In Minnesota, one of the nation’s most progressive states, eight anti-segregation laws were passed between 1877 and 1947, reversing Jim Crow Laws and giving minorities’ full access to public schools, transportation and other public facilities.

1866 CIVIL RIGHTS ACT 1866

In 1866 Congress passed a Civil Rights Act that declared that all persons born in the United States were now citizens without regard to race, color, or previous condition of servitude. As citizens, they could make contracts, testify and sue in court, and own private property. President Andrew Johnson had vetoed the bill, say that blacks were not qualified to be citizens, and that the bill would "operate in favor of the colored and against the white race." On April 9, 1866, Congress overrode the veto. Under the Act, those who denied the rights of citizenship to former slaves were guilty of a misdemeanor, and if convicted, could face a fine up to $1,000, or imprisonment for up to a year, or both.

1867 IMMIGRATION (1867 -- STATE BOARD OF IMMIGRATION CREATED)

In 1867 Minnesota established a State Board of Immigration to persuade potential settlers to move to our state, and by the end of the decade, sixty-five percent of Minnesota residents were either immigrants or the children of immigrants. German immigrants settled in cities like New Ulm, Sleepy Eye, Shakopee, Stillwater, and St. Cloud; Norwegians settled at first in Goodhue, Fillmore, and Houston counties, lured by the promise of plenty of land for farming.

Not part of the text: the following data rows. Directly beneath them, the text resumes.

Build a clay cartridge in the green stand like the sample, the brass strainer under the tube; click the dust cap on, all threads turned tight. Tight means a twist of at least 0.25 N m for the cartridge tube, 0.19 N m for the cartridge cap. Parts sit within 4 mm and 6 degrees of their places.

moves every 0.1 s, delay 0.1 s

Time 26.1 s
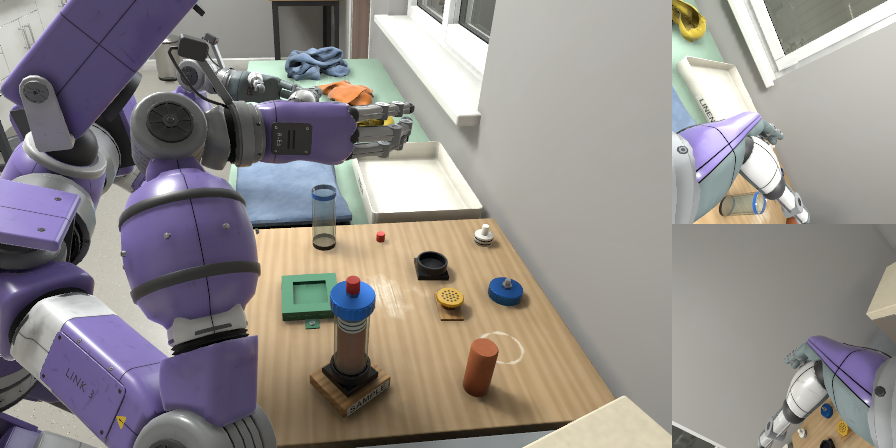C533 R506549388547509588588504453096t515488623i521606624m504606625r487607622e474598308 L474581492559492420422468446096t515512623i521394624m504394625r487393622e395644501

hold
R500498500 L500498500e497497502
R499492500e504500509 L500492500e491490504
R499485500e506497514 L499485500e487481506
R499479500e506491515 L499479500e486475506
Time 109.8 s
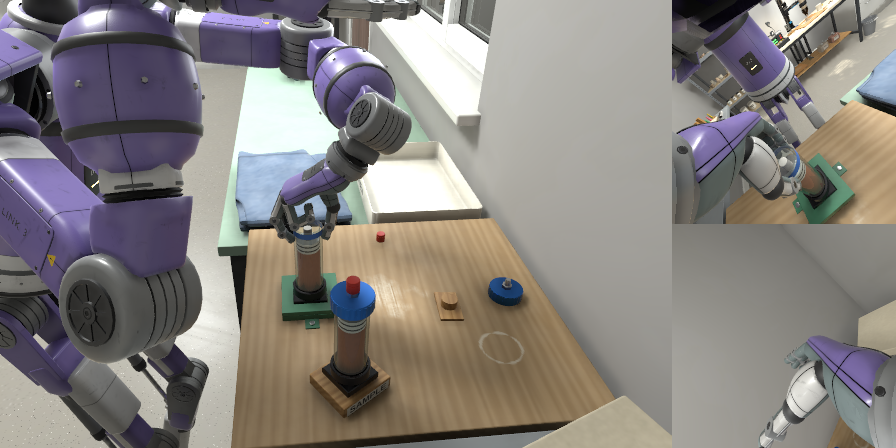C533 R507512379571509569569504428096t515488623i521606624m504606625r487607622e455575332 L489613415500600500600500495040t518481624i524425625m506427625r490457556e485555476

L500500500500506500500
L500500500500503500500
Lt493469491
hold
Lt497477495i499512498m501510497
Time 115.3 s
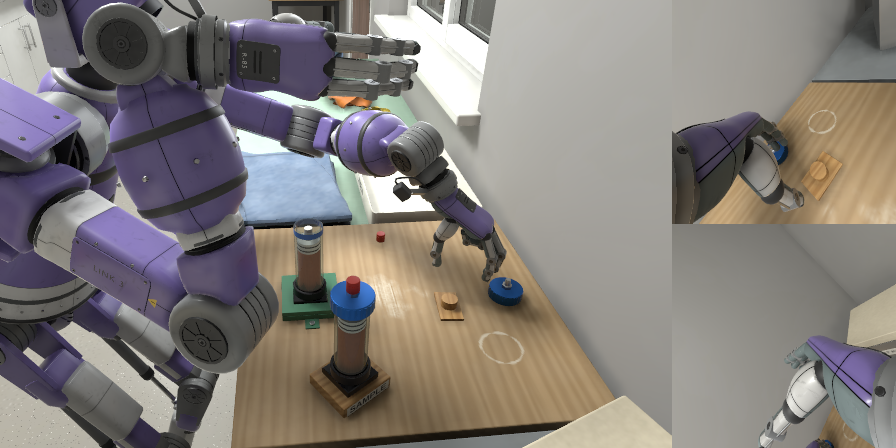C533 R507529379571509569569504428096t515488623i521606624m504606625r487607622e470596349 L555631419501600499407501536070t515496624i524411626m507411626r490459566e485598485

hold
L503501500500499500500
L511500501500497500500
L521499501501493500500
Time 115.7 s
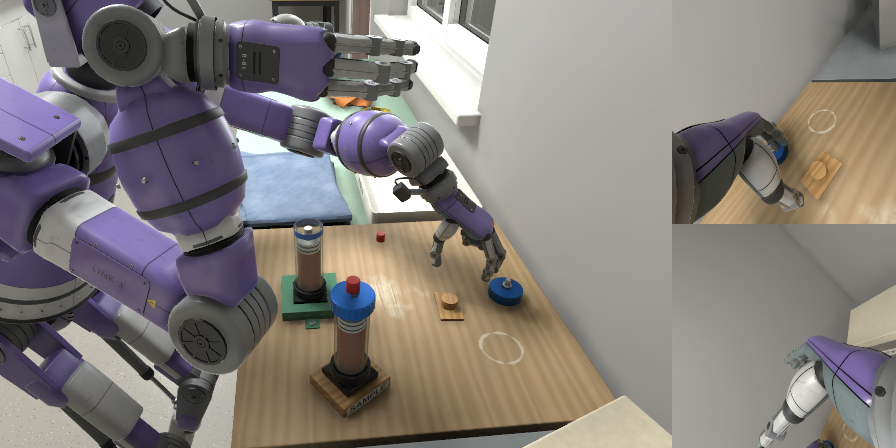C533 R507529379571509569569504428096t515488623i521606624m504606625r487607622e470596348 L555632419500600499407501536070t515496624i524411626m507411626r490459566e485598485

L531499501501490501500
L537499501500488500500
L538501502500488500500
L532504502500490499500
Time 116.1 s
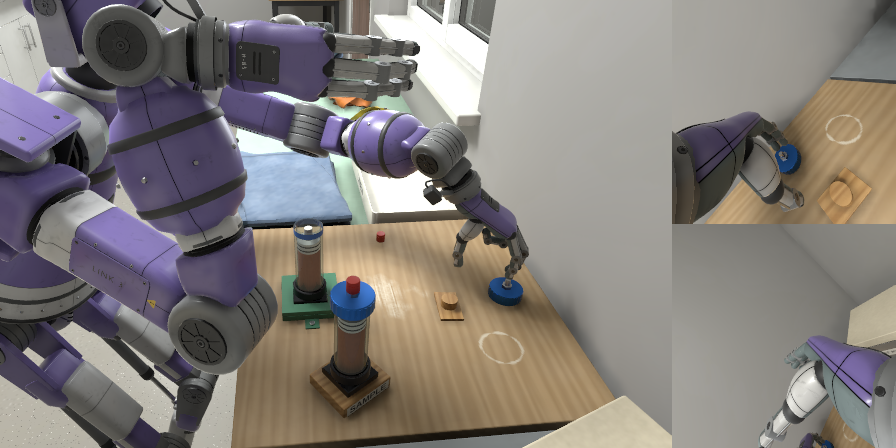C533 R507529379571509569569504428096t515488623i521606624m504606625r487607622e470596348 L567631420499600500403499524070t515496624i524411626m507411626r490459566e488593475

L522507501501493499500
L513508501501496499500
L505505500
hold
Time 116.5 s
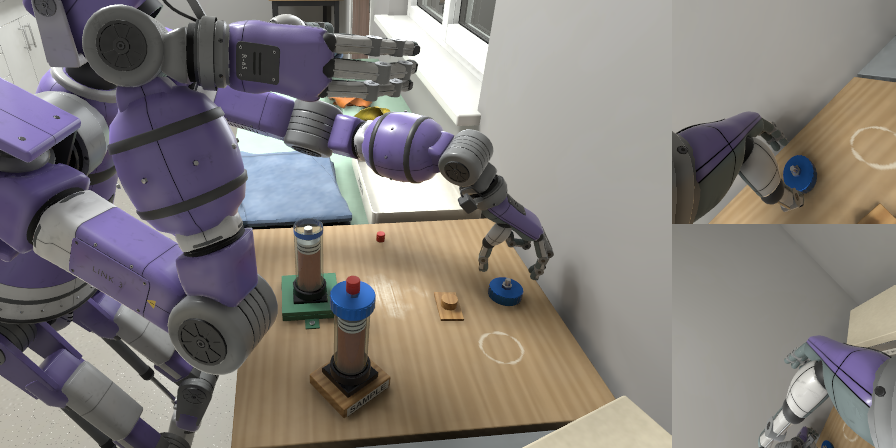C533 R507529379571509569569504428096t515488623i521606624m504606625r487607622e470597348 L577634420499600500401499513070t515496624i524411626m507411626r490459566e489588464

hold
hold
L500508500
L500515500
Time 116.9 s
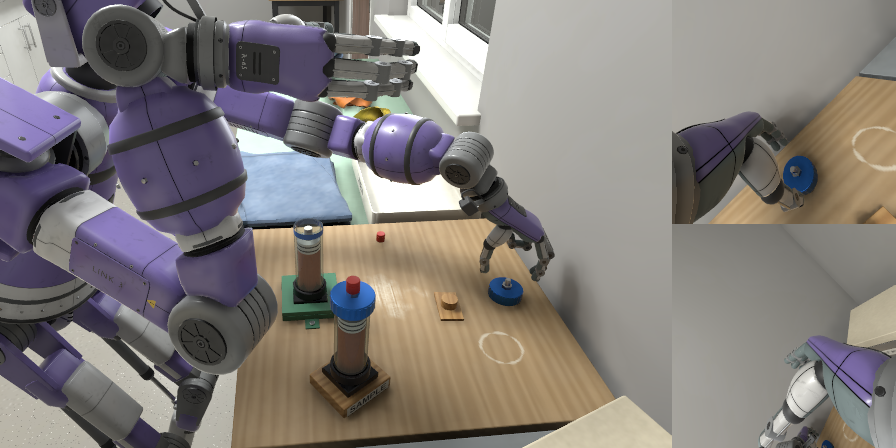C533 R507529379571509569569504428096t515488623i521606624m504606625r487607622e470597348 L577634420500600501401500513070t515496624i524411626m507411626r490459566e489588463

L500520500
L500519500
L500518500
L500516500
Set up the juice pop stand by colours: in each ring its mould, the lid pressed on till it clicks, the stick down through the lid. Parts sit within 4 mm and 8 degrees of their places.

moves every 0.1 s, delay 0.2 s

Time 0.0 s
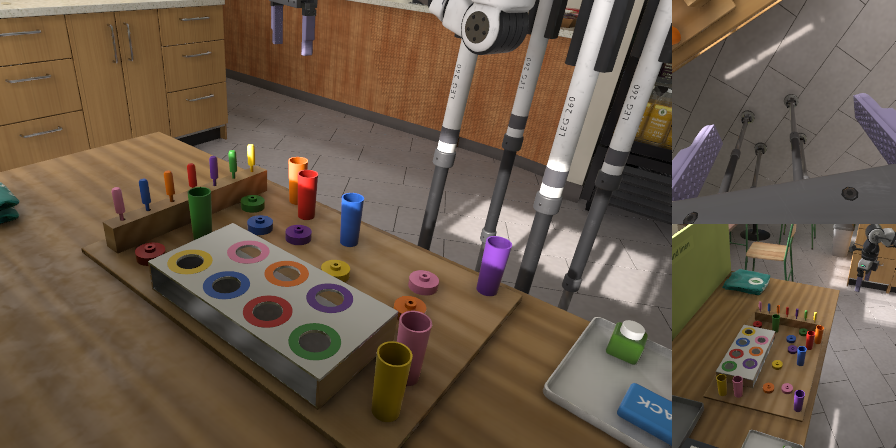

Swedes also came for the land -- Minnesota, with its rivers, lakes, and forests, reminded many of the similar geography of their homeland. "This Minnesota is a glorious country," wrote Swedish author Fredrika Bremer, "just the country for Northern immigrants -- just the country for a new Scandinavia."

1886 MARTHA RIPLEY FOUNDED MATERNITY HOSPITAL

Martha Ripley, born in 1843, was one of the first female physicians in the Unites States, and a lifelong advocate for women’s rights. In 1886 she opened a woman-owned and operated hospital in Minneapolis, called Maternity Hospital. At a time when hospital deliveries were rare, her facility sought to provide a safe childbirth experience for women, including those who were shunned and abandoned, often, because they had become pregnant out of wedlock. Her compassionate approach combined medical treatment with social care, and taught new mothers how to care properly for their babies, while also helping them to find work. Ripley also served as president of the Minnesota Suffrage Association, and petitioned the state legislature for women’s voting rights.

She said in 1911 of her hospital:

"...It has been a home and shelter for deserted wives and widows; for homeless infants and wronged and betrayed girls who needed its shelter and skillful care. In all these long years it has been like a wise and loving mother to all who have come through its doors."